Set yourself up for success is a phrase you will hear me say a lot. It means that you are focused on your goals and you will not let anything stand in the way of achieving them.
We all know what our downfalls are, especially when it comes to health. And we can either spend our time dealing with the inevitable result of falling into those pitfalls, or we can plan for them and side step them. Planning for them is an example of setting yourself up for success.
Here are a couple of examples of setting yourself up for success –
I can’t lose weight because I eat out a lot. Eating out can definitely pack on the pounds. The food we get out is often double the portion size and contains copious amounts of fat, salt and sugar. But you can lose weight and eat out and here’s how –
• Don’t look at the menu. Looking at the menu, reading the descriptions, looking at the pictures is just going to throw you off your path. Decide what you are going to eat before you go in – hint: it should include lots of vegetables and a healthy protein, maybe a complex carbohydrate like a grain or bean. Even unhealthy restaurants can steam some vegetables and grill some chicken.
• Pack up some of the food before you start eating. Portions are generally so large these days that you can bet you are getting almost double what you should eat in one meal. So before you start eating, divide your food in half and ask the waiter to bag up half of it. Take it home and you have lunch or dinner for the next day!
• Put your fork down between bites. It is easy to rush through a meal and overeat when you are out. So every time you take a bite, put your fork down and take your time chewing. When you finish with you bite, pick up your fork and take another bite. Breathe and enjoy the company!

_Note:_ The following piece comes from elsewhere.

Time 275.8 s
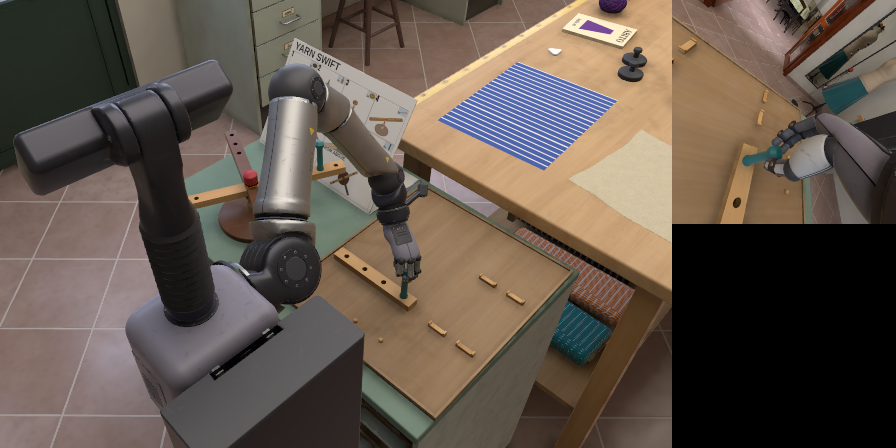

I can’t cook because I don’t have time. The weekdays/workdays can be busy and stressful. No one feels like cooking a big meal when they get home. But this doesn’t mean you should give up on the idea of cooking. You can plan ahead so that dinner is done each night with minimal prep and on the table in 5 minutes. Here’s how –
• Plan your meals in advance. Pick an evening and plan what you will be eating each night for dinner.

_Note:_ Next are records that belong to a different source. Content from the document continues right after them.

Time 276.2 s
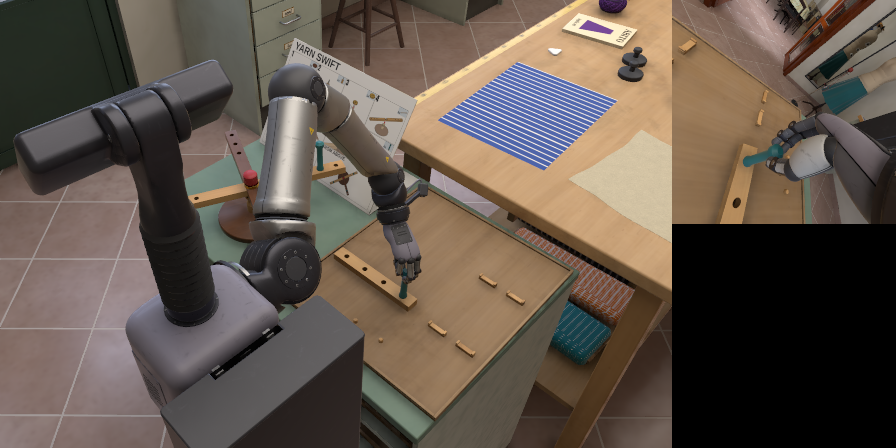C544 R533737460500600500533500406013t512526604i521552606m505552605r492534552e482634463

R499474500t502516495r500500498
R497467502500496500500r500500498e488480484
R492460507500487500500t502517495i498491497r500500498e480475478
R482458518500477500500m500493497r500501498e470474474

• Have a prep day. Find one day in your week where you can spend an hour at the store and an hour at home prepping. Clean and cut all the veggies you will use for dinners. Make some grains for the week, like brown rice or quinoa. Grill up a bunch of chicken or veggie burgers that you can use throughout the week. Etc. The idea is to do as much of the prep as you can on this day so that all you have to do is the finishing touches when you get home from work.
• Consider casseroles and slow cookers. These can be amazing! Casseroles can be made in advance and heated up throughout the week for dinners and lunches. Slow cookers are super easy because you can throw all the ingredients in before you leave for work, come home and dinner is ready.
What are your biggest pitfalls when it comes to health? How can you set yourself up for success?